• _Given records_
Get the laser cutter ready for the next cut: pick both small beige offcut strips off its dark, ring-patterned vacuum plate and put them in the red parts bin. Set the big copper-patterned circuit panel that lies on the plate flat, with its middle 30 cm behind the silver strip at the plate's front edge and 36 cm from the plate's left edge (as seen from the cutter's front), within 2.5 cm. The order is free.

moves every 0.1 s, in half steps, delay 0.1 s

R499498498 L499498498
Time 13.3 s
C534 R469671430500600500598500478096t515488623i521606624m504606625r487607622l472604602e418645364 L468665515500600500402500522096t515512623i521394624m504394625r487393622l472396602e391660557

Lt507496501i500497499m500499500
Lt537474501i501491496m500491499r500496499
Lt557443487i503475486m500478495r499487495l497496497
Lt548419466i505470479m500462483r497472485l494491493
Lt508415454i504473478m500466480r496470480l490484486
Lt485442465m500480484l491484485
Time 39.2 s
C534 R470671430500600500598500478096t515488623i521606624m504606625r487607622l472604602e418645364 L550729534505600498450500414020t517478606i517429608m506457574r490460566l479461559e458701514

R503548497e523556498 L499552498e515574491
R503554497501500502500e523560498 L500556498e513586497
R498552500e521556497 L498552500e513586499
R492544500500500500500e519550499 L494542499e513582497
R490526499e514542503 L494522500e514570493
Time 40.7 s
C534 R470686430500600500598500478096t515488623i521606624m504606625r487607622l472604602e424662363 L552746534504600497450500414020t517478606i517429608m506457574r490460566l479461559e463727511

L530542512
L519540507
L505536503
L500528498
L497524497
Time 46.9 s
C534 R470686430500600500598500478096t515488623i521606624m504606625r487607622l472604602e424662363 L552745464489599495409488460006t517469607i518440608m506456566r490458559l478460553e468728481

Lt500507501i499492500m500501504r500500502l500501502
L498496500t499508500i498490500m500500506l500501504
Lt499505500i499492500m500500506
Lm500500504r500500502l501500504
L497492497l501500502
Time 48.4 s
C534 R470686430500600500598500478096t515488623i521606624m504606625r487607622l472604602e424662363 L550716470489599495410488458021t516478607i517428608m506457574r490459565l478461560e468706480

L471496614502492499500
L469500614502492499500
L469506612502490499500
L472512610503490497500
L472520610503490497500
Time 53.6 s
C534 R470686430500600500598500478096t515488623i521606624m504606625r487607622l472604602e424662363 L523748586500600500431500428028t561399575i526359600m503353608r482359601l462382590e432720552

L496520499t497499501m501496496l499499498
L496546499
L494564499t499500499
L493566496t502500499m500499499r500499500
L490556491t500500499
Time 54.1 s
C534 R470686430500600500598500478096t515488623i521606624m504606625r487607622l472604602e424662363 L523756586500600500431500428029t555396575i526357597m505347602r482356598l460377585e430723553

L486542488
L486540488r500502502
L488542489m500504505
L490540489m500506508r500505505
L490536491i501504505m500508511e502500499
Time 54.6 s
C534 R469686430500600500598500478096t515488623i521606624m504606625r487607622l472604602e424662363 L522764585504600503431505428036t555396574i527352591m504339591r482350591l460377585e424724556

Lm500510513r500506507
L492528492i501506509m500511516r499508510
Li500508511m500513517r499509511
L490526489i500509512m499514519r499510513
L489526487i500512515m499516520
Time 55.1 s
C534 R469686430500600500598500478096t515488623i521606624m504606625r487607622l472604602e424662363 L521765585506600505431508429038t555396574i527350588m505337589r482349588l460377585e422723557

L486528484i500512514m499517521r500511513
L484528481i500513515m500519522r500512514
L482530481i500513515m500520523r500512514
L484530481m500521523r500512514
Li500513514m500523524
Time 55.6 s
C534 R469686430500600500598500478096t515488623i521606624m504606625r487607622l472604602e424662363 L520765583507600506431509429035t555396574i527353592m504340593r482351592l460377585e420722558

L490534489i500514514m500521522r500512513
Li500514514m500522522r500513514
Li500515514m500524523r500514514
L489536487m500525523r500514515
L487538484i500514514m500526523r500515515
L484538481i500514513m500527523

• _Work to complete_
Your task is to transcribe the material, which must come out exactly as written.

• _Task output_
Get the laser cutter ready for the next cut: pick both small beige offcut strips off its dark, ring-patterned vacuum plate and put them in the red parts bin. Set the big copper-patterned circuit panel that lies on the plate flat, with its middle 30 cm behind the silver strip at the plate's front edge and 36 cm from the plate's left edge (as seen from the cutter's front), within 2.5 cm. The order is free.

moves every 0.1 s, in half steps, delay 0.1 s

R499498498 L499498498
Time 13.3 s
C534 R469671430500600500598500478096t515488623i521606624m504606625r487607622l472604602e418645364 L468665515500600500402500522096t515512623i521394624m504394625r487393622l472396602e391660557

Lt507496501i500497499m500499500
Lt537474501i501491496m500491499r500496499
Lt557443487i503475486m500478495r499487495l497496497
Lt548419466i505470479m500462483r497472485l494491493
Lt508415454i504473478m500466480r496470480l490484486
Lt485442465m500480484l491484485
Time 39.2 s
C534 R470671430500600500598500478096t515488623i521606624m504606625r487607622l472604602e418645364 L550729534505600498450500414020t517478606i517429608m506457574r490460566l479461559e458701514

R503548497e523556498 L499552498e515574491
R503554497501500502500e523560498 L500556498e513586497
R498552500e521556497 L498552500e513586499
R492544500500500500500e519550499 L494542499e513582497
R490526499e514542503 L494522500e514570493
Time 40.7 s
C534 R470686430500600500598500478096t515488623i521606624m504606625r487607622l472604602e424662363 L552746534504600497450500414020t517478606i517429608m506457574r490460566l479461559e463727511

L530542512
L519540507
L505536503
L500528498
L497524497
Time 46.9 s
C534 R470686430500600500598500478096t515488623i521606624m504606625r487607622l472604602e424662363 L552745464489599495409488460006t517469607i518440608m506456566r490458559l478460553e468728481

Lt500507501i499492500m500501504r500500502l500501502
L498496500t499508500i498490500m500500506l500501504
Lt499505500i499492500m500500506
Lm500500504r500500502l501500504
L497492497l501500502
Time 48.4 s
C534 R470686430500600500598500478096t515488623i521606624m504606625r487607622l472604602e424662363 L550716470489599495410488458021t516478607i517428608m506457574r490459565l478461560e468706480

L471496614502492499500
L469500614502492499500
L469506612502490499500
L472512610503490497500
L472520610503490497500
Time 53.6 s
C534 R470686430500600500598500478096t515488623i521606624m504606625r487607622l472604602e424662363 L523748586500600500431500428028t561399575i526359600m503353608r482359601l462382590e432720552

L496520499t497499501m501496496l499499498
L496546499
L494564499t499500499
L493566496t502500499m500499499r500499500
L490556491t500500499
Time 54.1 s
C534 R470686430500600500598500478096t515488623i521606624m504606625r487607622l472604602e424662363 L523756586500600500431500428029t555396575i526357597m505347602r482356598l460377585e430723553

L486542488
L486540488r500502502
L488542489m500504505
L490540489m500506508r500505505
L490536491i501504505m500508511e502500499
Time 54.6 s
C534 R469686430500600500598500478096t515488623i521606624m504606625r487607622l472604602e424662363 L522764585504600503431505428036t555396574i527352591m504339591r482350591l460377585e424724556

Lm500510513r500506507
L492528492i501506509m500511516r499508510
Li500508511m500513517r499509511
L490526489i500509512m499514519r499510513
L489526487i500512515m499516520
Time 55.1 s
C534 R469686430500600500598500478096t515488623i521606624m504606625r487607622l472604602e424662363 L521765585506600505431508429038t555396574i527350588m505337589r482349588l460377585e422723557

L486528484i500512514m499517521r500511513
L484528481i500513515m500519522r500512514
L482530481i500513515m500520523r500512514
L484530481m500521523r500512514
Li500513514m500523524
Time 55.6 s
C534 R469686430500600500598500478096t515488623i521606624m504606625r487607622l472604602e424662363 L520765583507600506431509429035t555396574i527353592m504340593r482351592l460377585e420722558

L490534489i500514514m500521522r500512513
Li500514514m500522522r500513514
Li500515514m500524523r500514514
L489536487m500525523r500514515
L487538484i500514514m500526523r500515515
L484538481i500514513m500527523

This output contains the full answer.